Die Revision wird zugelassen.
Tatbestand
Zwischen den Beteiligten ist im Berufungsverfahren streitig geblieben, ob die Beklagte mit Bescheid vom 29. Januar 1992, bestätigt durch Widerspruchsbescheid vom 05. Mai 1992, die über den 01. Dezember 1991 hinaus an den Kläger gezahlte befristete erweiterte Versorgung rechtmäßig zurückgefordert hat.
Der am … 1940 geborene Kläger war von 1962 bis 30. September 1990 bei der Zollverwaltung der ehemaligen DDR – zuletzt im Range eines Zollrats – tätig. Nach seinem Ausscheiden erhielt er ab 01. Oktober 1990 eine „befristete erweiterte Versorgung” in Höhe von 1234,00 DM monatlich (Rentenbescheid ohne Datum Nr. 133/90).

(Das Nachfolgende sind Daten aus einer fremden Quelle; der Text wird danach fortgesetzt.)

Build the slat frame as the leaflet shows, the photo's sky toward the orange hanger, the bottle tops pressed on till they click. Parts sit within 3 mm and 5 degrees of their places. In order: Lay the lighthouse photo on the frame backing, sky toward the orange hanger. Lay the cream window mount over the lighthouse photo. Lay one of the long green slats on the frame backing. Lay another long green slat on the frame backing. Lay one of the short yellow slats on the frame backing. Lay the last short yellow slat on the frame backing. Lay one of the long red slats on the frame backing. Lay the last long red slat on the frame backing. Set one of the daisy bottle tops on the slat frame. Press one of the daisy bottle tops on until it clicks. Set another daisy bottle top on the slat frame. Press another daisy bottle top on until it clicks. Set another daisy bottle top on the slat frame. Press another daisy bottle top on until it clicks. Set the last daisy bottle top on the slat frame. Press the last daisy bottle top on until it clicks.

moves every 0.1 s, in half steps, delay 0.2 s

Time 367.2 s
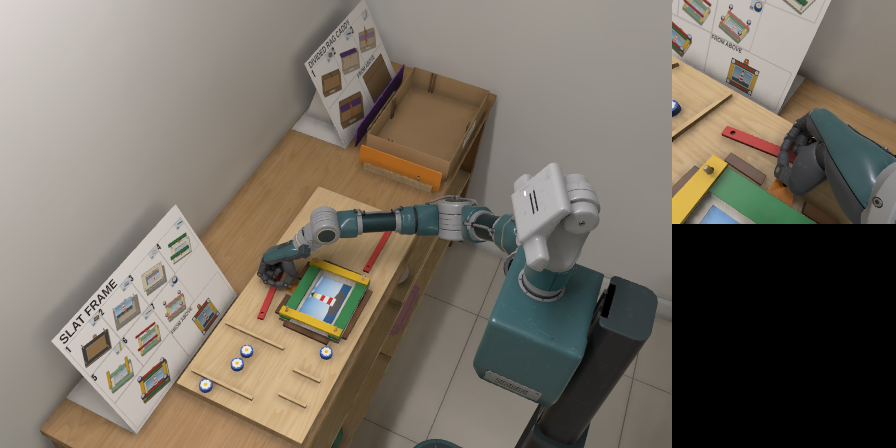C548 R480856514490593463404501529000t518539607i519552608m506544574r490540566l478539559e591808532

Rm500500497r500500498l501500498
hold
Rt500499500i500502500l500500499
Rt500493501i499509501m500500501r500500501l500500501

In einem am 02. Januar 1992 bei der Beklagten eingegangenen Fragebogen gab der Kläger auf die Frage, ob er in der Vergangenheit zeitweise als Offizier im besonderen Einsatz des ehemaligen Ministeriums für Staatssicherheit (MfS) der DDR tätig gewesen sei oder ob er in einem Dienst- oder Arbeitsverhältnis zu diesem Ministerium gestanden habe, an: „Ja, und zwar von 1977 bis 1990”. Nach Anhörung des Klägers (Schreiben vom 29. Januar 1992) stellte die Beklagte daraufhin mit Bescheid vom 27. Februar 1992, wie es darin heißt, die befristete erweiterte Versorgung mit Wirkung ab 01. Dezember 1991 ein, hob den Rentenbescheid Nr. … ab 01. Dezember 1991 ausdrücklich auf und forderte die für die Monate Dezember 1991 bis März 1992 gezahlten Beträge in Höhe von insgesamt 4936,00 DM zurück. Dabei wurde zur Begründung auf § 13 Abs. 1 Nr. 4 des Anspruchs- und Anwartschaftsüberführungsgesetzes (AAÜG) in der Fassung des Gesetzes vom 18. Dezember 1991 (BGBl I S. 2207) sowie – hinsichtlich der Rückforderung – auf §§ 48, 50 Sozialgesetzbuch, 10. Buch (SGB X) verwiesen. Den dagegen eingelegten Widerspruch wies die Beklagte mit Widerspruchsbescheid vom 5. Mai 1992, zugestellt 19. Mai 1992, zurück: Die Voraussetzungen für eine Einstellung der Versorgungsleistung seien wegen der hauptberuflichen Tätigkeit für das MfS wahrend des Dienstverhältnisses zur Zollverwaltung gegeben. Auch die Rückforderung des überzahlten Betrages sei rechtmäßig, weil der Kläger vom Zeitpunkt des Gesetzesbeschlusses des Deutschen Bundestages zum Gesetz vom 18. Dezember 1991 (07.11.1991) an Kenntnis im Sinne des § 48 Abs. 1 Nr. 4 davon gehabt habe, daß ihm die Versorgungsleistungen ab 01. Dezember 1991 nicht mehr zustanden. In der Rechtsbehelfsbelehrung hieß es, daß hiergegen Klage beim Kreisgericht Potsdam/Stadt erhoben werden könne.
In seiner Klage vom 12. Juni 1992 hat der Kläger sich zunächst sowohl gegen die Einstellung seiner Versorgungsleistungen, als auch gegen die Rückforderung gewandt. Er hat dazu geltend gemacht, daß er bis zur Gewahrung der befristeten erweiterten Versorgung Angehöriger der Zollverwaltung gewesen und demzufolge auch in die entsprechende Versorgungsordnung einbezogen worden sei. Ein Rechtsverhältnis zum Versorgungssystem des MfS habe allenfalls subsidiär bestanden, ein sich daraus ergebender Anspruch sei ihm nie zuteil geworden, er strebe dies auch nicht an.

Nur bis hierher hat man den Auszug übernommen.